Both Illinois and Federal law require, that even if an employer is excused from providing 60 days notice due to the "faltering business," "unforeseen business circumstances" or "natural disaster" exceptions, the employer "shall provide as much notice as is practicable and at that time shall provide a brief statement of the basis for reducing the notification period." 29 U.S.C. § 2102(b); 820 ILCS 65/15 (d). That requirement was recently upheld by a federal court in Chicago, holding: "even if [the employer] qualified for the unforeseen business circumstances or faltering company exceptions, it was still required to provide WARN Act notice as soon as was practicable." Newman as Trustee of World Marketing Trust v. Crane, Heyman, Simon, Welch & Clar, No. 17 c 6978, 2020 WL 374693, *5-6 (N.D. Ill. Jan. 22, 2020). The Newman Court cited U.S. Department of Labor regulations which instruct that "as much notice as is practicable . . . may, in some circumstances, be notice after the fact." Id. at *6 (quoting 20 C.F.R. § 639.9). The Newman Court also highlighted that fact that the notice, even after the fact, must "contain a statement explaining the basis for reducing the notice period." Id. at *6.
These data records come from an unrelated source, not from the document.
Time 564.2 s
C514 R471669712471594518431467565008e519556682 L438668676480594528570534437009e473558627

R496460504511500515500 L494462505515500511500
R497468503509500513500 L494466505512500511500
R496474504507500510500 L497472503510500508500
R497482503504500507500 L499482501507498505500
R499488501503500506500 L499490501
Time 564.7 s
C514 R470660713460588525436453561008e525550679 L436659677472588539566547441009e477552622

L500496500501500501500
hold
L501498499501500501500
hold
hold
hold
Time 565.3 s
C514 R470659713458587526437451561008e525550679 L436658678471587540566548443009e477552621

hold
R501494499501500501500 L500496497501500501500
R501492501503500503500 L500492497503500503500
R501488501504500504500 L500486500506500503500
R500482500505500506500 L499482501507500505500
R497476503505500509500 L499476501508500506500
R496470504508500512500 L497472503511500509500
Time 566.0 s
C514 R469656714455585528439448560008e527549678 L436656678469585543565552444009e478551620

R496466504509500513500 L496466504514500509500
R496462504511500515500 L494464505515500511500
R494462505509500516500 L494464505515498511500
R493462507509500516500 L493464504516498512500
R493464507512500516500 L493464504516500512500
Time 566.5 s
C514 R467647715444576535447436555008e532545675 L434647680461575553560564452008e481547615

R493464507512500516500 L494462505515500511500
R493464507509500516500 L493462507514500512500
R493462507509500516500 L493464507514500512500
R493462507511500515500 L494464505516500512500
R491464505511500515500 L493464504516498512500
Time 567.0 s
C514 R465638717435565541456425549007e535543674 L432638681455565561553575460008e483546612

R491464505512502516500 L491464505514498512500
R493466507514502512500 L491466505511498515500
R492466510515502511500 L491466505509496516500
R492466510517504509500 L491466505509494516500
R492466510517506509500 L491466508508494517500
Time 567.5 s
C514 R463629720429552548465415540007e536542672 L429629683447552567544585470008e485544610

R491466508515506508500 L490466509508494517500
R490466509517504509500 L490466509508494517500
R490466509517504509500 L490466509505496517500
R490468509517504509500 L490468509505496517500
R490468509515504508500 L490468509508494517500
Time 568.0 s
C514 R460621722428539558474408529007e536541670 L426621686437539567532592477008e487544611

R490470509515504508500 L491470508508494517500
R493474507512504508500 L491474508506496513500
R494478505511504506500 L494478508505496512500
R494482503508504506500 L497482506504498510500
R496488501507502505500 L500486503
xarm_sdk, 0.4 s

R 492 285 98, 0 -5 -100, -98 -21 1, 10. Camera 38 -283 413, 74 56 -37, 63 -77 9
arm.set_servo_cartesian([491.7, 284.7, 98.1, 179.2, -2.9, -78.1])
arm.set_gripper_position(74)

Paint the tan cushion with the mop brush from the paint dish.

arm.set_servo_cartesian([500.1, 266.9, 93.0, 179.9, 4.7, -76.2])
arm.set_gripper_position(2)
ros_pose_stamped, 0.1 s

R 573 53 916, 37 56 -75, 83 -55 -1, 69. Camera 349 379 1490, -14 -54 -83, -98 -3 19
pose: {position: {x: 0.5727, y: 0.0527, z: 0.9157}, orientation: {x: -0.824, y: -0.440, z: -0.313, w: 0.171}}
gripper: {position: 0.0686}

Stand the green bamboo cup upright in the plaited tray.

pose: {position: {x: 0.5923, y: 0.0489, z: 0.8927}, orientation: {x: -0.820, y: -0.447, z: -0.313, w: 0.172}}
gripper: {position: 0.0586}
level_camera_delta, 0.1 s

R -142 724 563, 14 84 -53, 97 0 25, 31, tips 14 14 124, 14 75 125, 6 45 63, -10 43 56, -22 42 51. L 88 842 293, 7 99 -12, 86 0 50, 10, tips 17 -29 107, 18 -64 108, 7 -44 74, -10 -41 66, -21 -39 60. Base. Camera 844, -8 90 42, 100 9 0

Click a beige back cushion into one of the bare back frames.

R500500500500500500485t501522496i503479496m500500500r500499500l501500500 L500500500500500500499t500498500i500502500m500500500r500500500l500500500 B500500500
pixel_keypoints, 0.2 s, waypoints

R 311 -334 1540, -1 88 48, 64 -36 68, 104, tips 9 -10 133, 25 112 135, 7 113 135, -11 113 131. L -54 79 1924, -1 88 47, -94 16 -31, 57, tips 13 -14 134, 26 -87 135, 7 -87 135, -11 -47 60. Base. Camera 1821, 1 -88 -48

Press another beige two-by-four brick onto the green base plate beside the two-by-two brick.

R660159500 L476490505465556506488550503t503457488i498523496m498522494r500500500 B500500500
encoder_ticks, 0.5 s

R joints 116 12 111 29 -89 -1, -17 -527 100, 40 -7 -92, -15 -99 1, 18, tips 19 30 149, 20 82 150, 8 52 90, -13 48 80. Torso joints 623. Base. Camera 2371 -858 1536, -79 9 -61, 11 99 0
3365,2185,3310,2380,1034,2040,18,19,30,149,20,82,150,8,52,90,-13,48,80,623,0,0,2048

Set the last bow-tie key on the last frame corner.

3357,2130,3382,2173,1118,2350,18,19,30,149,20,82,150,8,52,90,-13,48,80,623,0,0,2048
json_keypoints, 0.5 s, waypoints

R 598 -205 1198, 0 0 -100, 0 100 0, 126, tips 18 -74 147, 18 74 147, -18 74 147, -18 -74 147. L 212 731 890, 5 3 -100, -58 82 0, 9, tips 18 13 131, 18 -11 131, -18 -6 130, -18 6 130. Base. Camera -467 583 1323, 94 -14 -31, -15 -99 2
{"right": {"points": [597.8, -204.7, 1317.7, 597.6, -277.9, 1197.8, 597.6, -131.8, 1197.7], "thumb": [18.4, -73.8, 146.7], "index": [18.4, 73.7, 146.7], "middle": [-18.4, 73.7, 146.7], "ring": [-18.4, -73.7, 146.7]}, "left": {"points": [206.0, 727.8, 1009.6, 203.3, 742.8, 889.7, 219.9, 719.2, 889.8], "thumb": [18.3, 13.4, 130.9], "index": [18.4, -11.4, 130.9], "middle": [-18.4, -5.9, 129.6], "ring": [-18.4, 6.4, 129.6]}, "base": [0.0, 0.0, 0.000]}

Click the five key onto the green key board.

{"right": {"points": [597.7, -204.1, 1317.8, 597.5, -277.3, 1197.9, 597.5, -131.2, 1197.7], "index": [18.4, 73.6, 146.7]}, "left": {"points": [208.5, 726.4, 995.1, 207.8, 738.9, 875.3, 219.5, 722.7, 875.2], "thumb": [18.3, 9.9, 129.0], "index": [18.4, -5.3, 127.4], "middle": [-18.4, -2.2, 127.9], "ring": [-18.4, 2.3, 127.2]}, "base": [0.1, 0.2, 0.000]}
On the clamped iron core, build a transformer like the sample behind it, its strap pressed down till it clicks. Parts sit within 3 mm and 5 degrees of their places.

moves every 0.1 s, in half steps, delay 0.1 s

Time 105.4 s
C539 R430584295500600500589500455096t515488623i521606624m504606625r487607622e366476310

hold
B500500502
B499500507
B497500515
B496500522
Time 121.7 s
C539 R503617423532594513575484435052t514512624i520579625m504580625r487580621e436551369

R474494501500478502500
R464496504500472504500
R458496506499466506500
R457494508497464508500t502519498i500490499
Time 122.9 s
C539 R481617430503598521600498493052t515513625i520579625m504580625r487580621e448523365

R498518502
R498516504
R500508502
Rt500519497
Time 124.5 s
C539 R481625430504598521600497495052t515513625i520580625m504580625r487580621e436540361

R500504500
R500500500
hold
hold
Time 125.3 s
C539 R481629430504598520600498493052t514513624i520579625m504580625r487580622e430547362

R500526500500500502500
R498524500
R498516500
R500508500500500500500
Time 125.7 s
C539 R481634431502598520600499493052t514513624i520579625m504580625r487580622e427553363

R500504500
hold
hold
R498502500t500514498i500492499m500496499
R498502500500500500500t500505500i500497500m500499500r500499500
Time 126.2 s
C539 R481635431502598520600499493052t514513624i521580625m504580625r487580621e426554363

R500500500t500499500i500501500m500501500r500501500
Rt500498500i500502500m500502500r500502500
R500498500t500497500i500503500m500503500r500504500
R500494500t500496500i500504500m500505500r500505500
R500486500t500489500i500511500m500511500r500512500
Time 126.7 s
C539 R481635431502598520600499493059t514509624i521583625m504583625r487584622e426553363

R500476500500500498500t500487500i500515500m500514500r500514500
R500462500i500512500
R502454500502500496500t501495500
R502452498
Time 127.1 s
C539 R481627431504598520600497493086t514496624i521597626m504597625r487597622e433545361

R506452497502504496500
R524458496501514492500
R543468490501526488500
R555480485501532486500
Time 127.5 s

1. For example, while Illinois and the Federal WARN Act require 60 days notice, New York requires 90 days notice.
2 The Federal WARN Act applies to employers with 100 or more employees (or equivalents). New York requires a WARN notice for employers with 50 employees shutdown of a single site of employment, if the shutdown results in the loss of employment for 50 or more "full-time" employees. 820 ILCS 65/5(f).